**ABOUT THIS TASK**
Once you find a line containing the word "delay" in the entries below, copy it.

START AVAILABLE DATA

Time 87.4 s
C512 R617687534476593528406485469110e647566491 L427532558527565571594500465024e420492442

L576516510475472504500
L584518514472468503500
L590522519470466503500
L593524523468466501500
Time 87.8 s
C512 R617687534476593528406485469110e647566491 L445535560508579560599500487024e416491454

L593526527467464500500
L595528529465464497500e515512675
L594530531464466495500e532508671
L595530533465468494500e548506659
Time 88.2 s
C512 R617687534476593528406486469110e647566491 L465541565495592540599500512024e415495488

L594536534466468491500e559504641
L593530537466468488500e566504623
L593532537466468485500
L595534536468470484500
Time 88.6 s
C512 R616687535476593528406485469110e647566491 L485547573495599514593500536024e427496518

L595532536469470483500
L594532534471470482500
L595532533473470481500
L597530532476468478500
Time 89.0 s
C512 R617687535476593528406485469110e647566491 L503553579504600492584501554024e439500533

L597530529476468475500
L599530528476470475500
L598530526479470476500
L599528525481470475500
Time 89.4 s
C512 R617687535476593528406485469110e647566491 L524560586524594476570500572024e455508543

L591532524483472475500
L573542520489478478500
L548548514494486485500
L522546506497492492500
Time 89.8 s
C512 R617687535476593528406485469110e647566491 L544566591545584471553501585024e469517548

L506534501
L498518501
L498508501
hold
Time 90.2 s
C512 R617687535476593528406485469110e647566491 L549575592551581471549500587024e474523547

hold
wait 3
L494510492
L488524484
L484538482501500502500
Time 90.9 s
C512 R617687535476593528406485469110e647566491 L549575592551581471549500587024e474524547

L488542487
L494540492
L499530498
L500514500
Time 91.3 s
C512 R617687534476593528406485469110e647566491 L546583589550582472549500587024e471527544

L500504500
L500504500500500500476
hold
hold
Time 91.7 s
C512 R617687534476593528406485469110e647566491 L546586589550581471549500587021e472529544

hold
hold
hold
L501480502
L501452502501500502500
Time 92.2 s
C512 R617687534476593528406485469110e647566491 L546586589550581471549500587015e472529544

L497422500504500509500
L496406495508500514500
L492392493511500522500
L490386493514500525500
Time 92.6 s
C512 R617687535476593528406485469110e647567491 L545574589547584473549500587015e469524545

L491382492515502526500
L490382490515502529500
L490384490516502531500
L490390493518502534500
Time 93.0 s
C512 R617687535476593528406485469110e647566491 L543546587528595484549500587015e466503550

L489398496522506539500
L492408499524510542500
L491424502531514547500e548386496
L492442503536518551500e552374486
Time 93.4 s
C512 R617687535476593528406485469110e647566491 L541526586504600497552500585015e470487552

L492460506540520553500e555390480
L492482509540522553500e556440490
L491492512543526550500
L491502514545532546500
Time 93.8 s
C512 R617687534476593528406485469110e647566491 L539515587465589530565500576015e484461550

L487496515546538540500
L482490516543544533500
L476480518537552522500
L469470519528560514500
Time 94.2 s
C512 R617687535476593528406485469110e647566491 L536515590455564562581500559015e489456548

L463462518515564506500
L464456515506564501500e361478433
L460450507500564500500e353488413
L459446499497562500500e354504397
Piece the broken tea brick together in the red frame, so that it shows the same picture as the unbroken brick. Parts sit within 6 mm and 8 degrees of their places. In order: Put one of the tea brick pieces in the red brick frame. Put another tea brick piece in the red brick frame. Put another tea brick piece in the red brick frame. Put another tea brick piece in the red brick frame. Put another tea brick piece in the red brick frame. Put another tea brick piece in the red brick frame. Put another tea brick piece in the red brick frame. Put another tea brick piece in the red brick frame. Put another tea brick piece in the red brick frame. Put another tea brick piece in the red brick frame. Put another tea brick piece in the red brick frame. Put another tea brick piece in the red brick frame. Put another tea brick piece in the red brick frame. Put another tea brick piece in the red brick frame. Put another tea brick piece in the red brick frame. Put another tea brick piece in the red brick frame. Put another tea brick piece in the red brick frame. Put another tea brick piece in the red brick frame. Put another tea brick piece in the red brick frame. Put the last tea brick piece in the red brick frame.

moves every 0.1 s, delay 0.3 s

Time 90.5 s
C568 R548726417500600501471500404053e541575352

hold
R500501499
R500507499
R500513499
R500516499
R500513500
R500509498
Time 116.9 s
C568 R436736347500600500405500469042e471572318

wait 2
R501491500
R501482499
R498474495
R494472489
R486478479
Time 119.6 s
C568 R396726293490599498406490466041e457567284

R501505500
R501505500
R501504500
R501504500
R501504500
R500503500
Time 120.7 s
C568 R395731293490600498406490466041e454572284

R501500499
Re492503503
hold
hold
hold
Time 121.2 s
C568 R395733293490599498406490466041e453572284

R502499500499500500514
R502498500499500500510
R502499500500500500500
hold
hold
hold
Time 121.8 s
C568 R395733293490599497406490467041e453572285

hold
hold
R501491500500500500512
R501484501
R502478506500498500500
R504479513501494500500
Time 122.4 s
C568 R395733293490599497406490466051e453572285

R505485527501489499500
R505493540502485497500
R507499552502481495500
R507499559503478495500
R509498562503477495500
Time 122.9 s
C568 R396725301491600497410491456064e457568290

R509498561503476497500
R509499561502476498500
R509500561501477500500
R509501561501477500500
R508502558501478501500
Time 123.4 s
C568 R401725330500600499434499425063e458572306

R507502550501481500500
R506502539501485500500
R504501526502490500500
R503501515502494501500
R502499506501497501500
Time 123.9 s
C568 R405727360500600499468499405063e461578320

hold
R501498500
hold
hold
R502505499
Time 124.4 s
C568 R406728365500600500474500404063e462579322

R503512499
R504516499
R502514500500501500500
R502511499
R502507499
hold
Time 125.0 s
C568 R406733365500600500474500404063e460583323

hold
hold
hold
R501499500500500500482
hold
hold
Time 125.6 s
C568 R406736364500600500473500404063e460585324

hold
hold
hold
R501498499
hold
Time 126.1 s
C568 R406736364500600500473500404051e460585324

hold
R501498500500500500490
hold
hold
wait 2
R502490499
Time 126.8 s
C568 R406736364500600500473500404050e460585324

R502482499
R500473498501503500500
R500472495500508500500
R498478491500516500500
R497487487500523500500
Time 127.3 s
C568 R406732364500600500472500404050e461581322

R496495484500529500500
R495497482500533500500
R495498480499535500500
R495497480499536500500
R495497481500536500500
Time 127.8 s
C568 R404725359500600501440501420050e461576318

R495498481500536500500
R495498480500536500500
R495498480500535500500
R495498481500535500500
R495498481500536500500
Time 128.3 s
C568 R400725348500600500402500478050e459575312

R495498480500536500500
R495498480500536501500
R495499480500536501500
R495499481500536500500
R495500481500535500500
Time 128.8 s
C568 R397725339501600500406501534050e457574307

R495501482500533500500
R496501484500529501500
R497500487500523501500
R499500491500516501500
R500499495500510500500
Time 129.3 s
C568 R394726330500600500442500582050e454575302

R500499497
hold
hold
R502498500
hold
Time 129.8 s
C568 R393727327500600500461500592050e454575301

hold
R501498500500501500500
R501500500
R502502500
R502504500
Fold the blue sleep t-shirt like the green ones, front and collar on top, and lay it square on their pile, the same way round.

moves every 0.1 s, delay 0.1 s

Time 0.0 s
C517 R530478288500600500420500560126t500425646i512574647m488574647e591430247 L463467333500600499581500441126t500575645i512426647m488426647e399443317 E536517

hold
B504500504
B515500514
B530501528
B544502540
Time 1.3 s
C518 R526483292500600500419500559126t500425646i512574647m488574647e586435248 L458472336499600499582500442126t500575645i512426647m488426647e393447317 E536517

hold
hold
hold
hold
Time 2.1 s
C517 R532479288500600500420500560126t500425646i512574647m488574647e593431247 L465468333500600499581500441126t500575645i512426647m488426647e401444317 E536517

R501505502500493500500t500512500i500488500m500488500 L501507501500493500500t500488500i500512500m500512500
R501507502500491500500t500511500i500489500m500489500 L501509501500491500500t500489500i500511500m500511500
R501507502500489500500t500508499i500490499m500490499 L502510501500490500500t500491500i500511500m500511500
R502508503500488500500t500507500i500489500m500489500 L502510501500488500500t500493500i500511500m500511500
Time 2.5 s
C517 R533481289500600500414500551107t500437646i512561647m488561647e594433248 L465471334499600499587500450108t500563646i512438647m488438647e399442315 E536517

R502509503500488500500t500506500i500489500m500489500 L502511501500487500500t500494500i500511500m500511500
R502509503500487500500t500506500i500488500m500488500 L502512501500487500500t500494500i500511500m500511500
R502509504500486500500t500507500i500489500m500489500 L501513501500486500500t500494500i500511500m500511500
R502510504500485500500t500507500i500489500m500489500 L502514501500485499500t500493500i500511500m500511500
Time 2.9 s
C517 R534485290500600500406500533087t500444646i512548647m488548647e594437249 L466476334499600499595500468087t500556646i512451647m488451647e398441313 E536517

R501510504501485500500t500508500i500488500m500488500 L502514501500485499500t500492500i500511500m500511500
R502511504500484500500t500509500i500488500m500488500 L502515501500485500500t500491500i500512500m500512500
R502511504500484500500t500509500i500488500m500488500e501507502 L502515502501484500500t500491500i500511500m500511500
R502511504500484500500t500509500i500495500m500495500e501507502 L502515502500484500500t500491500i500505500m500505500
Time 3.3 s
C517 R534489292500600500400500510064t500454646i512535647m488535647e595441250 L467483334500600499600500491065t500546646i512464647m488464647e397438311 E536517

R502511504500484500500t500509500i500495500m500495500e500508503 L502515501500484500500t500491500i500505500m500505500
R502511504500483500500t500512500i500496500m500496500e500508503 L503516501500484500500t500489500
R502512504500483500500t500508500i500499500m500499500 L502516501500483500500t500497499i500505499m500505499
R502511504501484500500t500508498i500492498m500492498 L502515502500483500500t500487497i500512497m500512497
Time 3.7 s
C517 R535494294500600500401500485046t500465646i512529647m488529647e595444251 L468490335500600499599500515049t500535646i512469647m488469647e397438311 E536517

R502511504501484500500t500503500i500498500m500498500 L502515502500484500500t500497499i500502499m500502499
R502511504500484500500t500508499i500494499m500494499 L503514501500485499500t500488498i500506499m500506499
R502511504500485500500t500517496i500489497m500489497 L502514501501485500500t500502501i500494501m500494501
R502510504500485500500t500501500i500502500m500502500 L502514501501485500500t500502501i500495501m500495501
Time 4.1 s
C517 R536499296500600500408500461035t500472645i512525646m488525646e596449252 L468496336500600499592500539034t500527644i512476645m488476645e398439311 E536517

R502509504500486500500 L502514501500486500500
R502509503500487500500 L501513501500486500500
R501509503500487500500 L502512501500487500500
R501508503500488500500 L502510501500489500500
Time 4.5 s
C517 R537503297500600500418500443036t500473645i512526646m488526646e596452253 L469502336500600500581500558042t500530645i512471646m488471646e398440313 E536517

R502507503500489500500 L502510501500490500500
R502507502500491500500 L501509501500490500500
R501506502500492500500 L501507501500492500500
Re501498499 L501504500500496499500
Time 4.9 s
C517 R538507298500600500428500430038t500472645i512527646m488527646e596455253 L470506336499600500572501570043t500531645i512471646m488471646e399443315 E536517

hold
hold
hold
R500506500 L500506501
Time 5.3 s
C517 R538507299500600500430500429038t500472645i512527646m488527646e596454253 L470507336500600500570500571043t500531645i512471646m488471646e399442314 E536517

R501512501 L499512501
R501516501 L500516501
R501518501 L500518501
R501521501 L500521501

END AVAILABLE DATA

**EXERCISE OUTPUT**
moves every 0.1 s, delay 0.3 s
moves every 0.1 s, delay 0.1 s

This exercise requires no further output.